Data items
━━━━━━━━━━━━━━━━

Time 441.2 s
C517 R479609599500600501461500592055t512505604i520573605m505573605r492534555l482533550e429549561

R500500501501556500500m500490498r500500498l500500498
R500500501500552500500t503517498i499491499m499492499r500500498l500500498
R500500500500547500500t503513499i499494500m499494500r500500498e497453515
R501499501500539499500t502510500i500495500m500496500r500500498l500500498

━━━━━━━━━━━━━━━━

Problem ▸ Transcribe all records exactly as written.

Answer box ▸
Time 441.2 s
C517 R479609599500600501461500592055t512505604i520573605m505573605r492534555l482533550e429549561

R500500501501556500500m500490498r500500498l500500498
R500500501500552500500t503517498i499491499m499492499r500500498l500500498
R500500500500547500500t503513499i499494500m499494500r500500498e497453515
R501499501500539499500t502510500i500495500m500496500r500500498l500500498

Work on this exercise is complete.